她说完后,其她三名女子也都声称愿意,话意都差不多。
“叫我公子就行了。”丁奉问道,“士兵们一般都是什么时候才来柴房?”
“大概都是天黑前后。”
丁奉看了看天色,说道:“大概一个时辰估计就天黑了,几处营房你们应该都知道,你们的任务很简单,等天黑后再过半个时辰,你们就下山,带上这些东西,把营房烧了。

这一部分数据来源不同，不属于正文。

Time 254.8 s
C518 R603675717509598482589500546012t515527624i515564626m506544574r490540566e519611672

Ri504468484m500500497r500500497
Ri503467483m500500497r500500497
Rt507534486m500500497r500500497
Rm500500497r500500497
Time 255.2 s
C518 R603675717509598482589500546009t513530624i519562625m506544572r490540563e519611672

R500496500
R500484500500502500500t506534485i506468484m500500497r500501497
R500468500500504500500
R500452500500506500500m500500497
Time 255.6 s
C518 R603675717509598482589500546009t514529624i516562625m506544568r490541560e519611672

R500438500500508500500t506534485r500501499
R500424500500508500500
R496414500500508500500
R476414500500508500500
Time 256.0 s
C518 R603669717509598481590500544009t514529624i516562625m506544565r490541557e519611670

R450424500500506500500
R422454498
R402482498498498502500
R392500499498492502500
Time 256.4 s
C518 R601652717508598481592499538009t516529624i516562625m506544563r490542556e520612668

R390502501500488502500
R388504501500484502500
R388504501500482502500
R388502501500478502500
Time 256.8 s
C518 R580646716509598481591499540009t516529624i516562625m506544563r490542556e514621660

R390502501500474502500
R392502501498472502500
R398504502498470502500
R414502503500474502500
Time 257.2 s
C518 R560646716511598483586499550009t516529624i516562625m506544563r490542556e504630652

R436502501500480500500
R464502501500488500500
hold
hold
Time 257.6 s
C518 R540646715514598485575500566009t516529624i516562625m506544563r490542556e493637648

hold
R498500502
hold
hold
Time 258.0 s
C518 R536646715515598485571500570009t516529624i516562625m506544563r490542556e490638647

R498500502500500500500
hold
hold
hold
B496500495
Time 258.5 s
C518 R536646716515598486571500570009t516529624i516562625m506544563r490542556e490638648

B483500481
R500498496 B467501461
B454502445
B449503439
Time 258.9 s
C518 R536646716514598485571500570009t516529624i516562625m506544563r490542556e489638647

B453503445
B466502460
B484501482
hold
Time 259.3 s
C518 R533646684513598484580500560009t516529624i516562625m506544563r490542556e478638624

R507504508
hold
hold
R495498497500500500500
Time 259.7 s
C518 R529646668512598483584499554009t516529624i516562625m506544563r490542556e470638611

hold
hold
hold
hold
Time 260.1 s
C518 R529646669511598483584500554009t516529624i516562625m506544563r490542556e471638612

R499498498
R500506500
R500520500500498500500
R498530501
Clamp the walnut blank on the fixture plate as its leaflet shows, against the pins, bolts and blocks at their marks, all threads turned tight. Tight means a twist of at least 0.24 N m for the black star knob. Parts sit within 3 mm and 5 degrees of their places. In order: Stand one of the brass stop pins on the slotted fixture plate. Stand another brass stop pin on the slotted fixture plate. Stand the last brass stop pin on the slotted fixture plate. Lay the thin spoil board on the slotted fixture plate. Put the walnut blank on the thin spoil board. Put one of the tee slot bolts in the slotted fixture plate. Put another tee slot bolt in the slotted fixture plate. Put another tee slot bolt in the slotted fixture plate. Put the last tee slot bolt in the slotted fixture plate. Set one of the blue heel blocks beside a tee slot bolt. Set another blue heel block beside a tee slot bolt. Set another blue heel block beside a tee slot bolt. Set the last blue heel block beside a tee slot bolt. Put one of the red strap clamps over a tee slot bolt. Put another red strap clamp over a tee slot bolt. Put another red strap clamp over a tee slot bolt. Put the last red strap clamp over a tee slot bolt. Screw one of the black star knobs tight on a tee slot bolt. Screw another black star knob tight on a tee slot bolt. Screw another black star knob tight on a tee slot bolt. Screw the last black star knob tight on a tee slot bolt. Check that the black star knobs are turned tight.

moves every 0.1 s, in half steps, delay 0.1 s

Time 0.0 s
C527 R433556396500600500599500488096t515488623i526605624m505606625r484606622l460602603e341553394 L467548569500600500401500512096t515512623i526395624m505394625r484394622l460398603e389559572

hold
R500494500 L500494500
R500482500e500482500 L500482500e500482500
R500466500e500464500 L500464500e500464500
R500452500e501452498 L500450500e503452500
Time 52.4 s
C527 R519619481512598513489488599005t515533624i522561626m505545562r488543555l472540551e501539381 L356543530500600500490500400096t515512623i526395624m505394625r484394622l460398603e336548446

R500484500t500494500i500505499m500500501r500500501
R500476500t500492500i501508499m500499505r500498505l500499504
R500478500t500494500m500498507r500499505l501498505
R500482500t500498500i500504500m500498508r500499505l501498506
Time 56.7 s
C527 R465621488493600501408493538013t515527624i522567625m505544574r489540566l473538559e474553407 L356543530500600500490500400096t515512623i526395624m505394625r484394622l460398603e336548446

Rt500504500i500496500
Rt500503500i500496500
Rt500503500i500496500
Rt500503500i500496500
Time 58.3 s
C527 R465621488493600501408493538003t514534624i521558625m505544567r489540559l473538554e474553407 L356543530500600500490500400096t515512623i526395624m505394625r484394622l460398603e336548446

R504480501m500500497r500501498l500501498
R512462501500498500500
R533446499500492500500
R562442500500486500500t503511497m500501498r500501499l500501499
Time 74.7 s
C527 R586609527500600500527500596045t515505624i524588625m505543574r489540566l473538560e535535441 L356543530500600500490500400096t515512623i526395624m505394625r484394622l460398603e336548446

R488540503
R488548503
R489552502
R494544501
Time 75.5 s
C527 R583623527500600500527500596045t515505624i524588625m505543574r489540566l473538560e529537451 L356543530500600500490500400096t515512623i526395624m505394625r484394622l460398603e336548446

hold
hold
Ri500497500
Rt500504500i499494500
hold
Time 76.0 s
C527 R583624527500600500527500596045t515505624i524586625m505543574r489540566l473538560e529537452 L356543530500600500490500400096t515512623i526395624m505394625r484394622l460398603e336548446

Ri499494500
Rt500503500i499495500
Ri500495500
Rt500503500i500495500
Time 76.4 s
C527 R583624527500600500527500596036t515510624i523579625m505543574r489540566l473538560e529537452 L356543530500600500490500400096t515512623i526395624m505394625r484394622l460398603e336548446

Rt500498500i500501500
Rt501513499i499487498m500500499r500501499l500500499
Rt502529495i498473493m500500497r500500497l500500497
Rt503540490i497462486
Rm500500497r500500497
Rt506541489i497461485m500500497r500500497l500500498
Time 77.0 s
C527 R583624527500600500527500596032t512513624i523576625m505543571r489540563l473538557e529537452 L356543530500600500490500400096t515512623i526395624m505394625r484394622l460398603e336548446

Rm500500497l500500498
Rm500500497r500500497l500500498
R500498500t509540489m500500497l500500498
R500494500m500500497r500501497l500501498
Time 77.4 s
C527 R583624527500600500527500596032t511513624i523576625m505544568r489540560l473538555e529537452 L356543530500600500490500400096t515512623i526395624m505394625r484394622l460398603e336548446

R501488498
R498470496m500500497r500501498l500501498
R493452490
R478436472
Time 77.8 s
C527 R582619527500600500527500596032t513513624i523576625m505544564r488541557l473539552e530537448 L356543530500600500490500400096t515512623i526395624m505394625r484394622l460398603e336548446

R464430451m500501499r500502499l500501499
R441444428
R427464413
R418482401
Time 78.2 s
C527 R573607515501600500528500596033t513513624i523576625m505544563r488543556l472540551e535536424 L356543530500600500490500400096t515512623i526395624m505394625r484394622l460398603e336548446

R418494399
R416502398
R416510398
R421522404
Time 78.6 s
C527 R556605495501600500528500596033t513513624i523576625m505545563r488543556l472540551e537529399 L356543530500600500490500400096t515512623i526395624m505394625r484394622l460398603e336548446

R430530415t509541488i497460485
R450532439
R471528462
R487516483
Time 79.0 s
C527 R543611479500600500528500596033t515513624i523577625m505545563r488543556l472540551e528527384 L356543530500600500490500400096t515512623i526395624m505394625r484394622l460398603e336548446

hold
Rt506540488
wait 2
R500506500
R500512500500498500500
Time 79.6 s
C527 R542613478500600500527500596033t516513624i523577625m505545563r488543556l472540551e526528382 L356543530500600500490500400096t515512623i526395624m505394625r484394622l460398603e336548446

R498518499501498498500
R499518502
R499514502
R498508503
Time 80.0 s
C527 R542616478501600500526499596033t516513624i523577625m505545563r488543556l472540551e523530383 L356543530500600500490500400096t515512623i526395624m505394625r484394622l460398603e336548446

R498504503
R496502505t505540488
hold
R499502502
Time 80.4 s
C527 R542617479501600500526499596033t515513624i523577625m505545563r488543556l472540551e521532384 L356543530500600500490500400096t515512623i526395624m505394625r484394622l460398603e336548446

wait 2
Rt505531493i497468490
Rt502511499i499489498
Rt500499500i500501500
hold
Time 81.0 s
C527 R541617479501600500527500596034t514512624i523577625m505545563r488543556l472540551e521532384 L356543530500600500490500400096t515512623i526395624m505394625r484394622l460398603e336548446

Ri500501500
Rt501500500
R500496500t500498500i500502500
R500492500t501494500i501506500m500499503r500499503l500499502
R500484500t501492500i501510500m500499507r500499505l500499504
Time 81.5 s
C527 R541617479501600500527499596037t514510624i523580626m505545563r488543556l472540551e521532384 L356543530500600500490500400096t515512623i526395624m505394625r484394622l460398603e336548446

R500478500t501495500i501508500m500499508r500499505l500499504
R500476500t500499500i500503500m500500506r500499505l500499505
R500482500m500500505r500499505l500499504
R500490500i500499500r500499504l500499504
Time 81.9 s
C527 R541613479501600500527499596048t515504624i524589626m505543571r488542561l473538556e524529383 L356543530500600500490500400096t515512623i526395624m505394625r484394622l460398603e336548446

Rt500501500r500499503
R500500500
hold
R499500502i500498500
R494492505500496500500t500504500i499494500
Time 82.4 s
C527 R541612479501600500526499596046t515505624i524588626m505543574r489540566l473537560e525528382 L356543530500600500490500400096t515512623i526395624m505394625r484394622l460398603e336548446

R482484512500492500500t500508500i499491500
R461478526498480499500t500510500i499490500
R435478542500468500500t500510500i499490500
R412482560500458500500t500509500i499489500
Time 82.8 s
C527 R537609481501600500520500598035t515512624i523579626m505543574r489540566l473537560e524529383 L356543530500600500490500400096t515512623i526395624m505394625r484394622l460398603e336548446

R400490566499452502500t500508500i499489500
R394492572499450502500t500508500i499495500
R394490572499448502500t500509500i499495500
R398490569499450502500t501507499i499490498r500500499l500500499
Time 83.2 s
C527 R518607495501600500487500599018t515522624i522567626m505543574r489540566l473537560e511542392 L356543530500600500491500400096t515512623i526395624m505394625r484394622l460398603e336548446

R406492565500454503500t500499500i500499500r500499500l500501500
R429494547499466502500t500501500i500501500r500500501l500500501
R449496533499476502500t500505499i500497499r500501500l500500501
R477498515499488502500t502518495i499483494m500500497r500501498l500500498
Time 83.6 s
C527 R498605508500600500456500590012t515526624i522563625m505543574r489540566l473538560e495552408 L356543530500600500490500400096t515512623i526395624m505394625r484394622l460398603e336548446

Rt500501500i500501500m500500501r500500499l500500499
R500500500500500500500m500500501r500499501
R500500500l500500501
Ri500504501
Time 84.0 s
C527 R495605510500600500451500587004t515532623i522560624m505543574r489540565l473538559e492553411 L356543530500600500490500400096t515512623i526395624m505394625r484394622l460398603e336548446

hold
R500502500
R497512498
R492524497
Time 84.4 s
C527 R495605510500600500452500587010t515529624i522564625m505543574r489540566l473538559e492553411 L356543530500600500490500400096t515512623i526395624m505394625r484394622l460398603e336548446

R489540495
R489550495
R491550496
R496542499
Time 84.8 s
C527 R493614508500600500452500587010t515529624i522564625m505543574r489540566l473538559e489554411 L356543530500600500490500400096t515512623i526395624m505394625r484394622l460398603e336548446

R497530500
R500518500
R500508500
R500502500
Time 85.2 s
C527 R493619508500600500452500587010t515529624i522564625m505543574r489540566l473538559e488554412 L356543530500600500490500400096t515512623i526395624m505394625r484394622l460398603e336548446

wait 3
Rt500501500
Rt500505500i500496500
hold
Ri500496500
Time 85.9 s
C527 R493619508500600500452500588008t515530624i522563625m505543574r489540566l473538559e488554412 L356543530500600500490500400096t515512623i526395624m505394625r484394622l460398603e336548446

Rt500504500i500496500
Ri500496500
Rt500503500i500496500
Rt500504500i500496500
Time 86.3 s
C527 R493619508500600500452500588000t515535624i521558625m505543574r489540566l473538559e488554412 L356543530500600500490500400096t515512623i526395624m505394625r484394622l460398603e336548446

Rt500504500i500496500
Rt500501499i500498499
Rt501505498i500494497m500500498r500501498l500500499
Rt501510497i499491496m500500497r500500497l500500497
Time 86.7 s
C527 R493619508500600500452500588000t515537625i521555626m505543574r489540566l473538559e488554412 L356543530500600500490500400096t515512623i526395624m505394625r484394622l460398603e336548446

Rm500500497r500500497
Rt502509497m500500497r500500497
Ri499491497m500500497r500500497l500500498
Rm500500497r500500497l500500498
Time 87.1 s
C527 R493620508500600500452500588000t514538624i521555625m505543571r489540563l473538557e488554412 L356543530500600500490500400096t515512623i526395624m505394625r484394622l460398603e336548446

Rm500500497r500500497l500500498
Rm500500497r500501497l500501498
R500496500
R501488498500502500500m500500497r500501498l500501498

兵营门口值守的士兵我会都杀了,柴房里的其她女子,性格你们应该都清楚,该杀的你们不能手软,否则她们报信你们四个会更加生不如死;该救的你们就带上,能跑多远是多远,山阴县今晚会很不太平。”
“对了,还有件事,呃……你们得叫几声,你们都懂吧,不然山下会有人怀疑的。”说完丁奉就不再理她们了,而是走到了山坡高处,望着海湾对面。他不知道,此时孙权正在一艘商船上,同样也望着自己这个方向。
“公子,你为何选择我们四个?”丁奉下山前,一名女子问道。
“在她们抢食物时,你们选择了衣物,说明你们还有尊严,有尊严才有勇气去做即将要做的事。”